O fato é que o documento atinge profundamente a biografia de Geisel,
com quem eu conversava uma a duas vezes por ano, depois da Presidência. E
ele sempre com muito cuidado de não se vender como o “mocinho” lutando
contra os “bandidos” do seu próprio regime. Criticava genericamente a
“linha dura”, mas nunca foi enfático, indignado, contra seus métodos.
Subliminarmente, era como se fossem um “mal necessário”.

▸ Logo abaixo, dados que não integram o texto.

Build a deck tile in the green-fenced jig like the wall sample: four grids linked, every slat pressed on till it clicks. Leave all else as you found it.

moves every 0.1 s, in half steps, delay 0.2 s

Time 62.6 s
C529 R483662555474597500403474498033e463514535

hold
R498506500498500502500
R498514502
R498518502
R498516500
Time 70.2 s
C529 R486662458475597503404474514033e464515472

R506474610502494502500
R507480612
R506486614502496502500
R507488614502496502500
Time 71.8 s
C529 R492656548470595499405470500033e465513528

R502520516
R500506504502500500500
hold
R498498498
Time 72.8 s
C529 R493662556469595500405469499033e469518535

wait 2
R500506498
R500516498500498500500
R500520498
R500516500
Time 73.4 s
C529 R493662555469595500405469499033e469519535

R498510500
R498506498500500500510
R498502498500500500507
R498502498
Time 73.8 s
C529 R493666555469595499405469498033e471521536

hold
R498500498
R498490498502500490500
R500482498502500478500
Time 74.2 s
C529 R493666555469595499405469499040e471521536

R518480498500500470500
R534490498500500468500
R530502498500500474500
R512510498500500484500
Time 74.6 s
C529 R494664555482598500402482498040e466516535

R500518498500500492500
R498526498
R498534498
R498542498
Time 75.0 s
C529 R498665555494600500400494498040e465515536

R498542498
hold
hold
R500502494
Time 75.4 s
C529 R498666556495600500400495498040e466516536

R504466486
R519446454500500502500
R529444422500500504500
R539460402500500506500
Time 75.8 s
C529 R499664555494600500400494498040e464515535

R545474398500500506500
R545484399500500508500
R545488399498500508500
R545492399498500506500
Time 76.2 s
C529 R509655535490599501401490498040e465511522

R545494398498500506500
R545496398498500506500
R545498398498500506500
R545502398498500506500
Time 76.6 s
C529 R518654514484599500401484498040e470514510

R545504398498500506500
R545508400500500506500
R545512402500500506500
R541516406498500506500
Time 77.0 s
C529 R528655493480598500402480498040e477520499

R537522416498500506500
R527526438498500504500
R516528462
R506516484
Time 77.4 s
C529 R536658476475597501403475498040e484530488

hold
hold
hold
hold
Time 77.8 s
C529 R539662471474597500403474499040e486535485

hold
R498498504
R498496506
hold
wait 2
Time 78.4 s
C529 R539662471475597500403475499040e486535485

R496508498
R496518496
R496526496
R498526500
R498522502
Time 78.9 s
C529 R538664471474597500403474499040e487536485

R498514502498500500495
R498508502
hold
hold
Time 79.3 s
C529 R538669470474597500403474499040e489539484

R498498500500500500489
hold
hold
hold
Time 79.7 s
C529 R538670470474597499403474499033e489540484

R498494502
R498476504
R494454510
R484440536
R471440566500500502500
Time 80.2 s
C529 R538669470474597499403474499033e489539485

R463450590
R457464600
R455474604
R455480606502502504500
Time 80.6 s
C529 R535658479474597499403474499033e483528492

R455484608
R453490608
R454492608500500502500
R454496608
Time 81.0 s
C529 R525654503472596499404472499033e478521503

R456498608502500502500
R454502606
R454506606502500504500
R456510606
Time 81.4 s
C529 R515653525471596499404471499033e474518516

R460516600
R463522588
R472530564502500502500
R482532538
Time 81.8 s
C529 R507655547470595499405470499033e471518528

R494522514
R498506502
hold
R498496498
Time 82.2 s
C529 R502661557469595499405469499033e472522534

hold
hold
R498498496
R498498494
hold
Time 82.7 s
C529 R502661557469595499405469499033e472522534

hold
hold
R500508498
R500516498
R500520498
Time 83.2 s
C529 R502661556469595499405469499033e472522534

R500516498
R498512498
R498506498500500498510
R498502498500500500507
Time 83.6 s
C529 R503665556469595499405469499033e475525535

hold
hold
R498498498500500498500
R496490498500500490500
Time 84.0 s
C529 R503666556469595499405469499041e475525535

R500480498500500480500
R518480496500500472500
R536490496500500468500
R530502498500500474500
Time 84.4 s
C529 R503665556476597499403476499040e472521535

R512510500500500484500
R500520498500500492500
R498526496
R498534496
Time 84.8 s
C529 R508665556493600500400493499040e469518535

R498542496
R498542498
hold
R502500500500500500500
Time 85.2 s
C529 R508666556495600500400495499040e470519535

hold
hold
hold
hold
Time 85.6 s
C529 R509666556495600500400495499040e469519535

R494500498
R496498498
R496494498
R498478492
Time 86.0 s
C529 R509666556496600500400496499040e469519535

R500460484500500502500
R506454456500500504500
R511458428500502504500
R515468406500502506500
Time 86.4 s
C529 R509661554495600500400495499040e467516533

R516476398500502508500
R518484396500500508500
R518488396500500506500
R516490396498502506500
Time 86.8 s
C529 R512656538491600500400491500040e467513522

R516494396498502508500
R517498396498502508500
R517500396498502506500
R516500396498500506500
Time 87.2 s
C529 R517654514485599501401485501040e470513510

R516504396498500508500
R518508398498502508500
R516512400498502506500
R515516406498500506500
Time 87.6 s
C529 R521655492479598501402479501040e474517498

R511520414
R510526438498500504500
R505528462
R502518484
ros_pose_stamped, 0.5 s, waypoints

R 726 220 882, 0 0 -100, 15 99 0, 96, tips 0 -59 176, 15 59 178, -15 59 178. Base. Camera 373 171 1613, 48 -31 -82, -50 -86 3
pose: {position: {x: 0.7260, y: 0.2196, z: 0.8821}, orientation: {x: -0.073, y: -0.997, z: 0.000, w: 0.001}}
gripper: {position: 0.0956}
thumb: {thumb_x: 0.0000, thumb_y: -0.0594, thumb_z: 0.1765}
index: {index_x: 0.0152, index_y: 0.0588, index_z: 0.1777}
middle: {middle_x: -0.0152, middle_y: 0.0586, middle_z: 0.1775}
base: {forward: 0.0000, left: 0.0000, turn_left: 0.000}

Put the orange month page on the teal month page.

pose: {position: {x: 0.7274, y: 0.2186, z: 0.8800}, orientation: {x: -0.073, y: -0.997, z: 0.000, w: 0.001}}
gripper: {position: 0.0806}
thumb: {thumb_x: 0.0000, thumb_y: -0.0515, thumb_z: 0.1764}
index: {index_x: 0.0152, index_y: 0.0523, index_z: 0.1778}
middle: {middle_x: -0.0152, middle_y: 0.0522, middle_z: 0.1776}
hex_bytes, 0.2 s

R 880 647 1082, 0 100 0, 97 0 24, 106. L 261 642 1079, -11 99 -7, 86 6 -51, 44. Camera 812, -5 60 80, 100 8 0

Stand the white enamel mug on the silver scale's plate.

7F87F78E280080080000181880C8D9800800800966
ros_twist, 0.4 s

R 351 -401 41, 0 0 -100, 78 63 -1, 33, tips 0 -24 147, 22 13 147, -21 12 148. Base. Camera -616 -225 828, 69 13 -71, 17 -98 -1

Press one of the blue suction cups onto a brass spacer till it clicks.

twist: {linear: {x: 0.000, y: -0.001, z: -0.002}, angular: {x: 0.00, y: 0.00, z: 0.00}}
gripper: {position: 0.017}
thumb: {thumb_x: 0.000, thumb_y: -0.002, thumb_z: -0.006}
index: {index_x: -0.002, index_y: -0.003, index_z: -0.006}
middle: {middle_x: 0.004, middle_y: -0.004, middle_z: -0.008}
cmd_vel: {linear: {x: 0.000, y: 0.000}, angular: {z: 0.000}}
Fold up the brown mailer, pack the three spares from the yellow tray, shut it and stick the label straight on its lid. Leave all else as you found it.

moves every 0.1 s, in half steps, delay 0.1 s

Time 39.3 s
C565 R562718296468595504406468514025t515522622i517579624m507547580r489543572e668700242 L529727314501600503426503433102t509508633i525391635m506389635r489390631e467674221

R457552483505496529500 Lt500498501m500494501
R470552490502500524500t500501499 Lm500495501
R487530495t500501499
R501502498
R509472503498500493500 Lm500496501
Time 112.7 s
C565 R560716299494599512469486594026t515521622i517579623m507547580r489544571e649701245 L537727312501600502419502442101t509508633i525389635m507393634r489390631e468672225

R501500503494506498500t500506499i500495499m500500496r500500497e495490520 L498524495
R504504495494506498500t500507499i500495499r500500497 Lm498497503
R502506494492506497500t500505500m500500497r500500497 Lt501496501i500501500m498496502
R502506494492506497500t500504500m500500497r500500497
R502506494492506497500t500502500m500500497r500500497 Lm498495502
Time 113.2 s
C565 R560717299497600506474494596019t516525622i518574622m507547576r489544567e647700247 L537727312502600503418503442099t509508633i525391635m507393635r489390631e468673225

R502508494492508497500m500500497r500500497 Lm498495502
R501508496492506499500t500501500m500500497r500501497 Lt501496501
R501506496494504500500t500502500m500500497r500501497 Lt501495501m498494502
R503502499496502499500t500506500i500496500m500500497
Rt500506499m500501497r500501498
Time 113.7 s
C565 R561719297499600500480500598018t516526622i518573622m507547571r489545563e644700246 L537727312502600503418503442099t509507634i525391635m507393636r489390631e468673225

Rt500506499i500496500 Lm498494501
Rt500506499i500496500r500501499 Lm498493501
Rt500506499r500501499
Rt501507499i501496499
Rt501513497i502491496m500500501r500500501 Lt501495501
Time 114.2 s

A partir da CIA, há dois personagens num só: o ditador determinado a
devolver o País aos civis e o pragmático convencido de que tinha de
dançar conforme a música dominante no regime: a favor de matar e
torturar, inclusive quase meninos, em nome do combate ao comunismo. Esse
confronto entre as intenções de Geisel e sua submissão ao regime é
claro na obra magistral de Elio Gaspari sobre a ditadura. E foi bem
resumido, ontem, por Spektor: “O que Geisel fez foi chamar para si a
responsabilidade (da repressão), para poder abrir”.
Ceder para avançar.
Seria mais fácil, e aplaudido, escrever um texto apaixonado contra o
ditador assassino ou, muitíssimo pior, em defesa da guerra contra o
comunismo. A política e a história, porém, não se fazem com paixão. Se
comprovada, a informação da CIA derruba Geisel do pedestal de quem
jamais compactuou com os “desaparecimentos”. Mas não apaga a realidade
de que ele efetivamente se empenhou pela abertura. Não existe “meio
ditador”, mas Ernesto Geisel foi um ditador que operou para derrubar a
ditadura.
Que o documento da CIA reabra serenamente a Comissão da Verdade e o
debate sobre o reconhecimento de responsabilidade das Forças Armadas,
como defende seu último presidente, Pedro Dallari. A verdade às vezes
dói, mas nada como a verdade para curar velhas e evitar futuras feridas. [a Comissão da Verdade não pode ser reaberta pelo simples fato que foi extinta por força de determinação legal; podem, caso queiram, até criar uma outra, mas jamais vão conseguir tornar verdadeiro o que são apenas boatos.
A verdade exige um pequeno detalhe: cuida de fatos e para ser fato é necessário que tenha ocorrido.]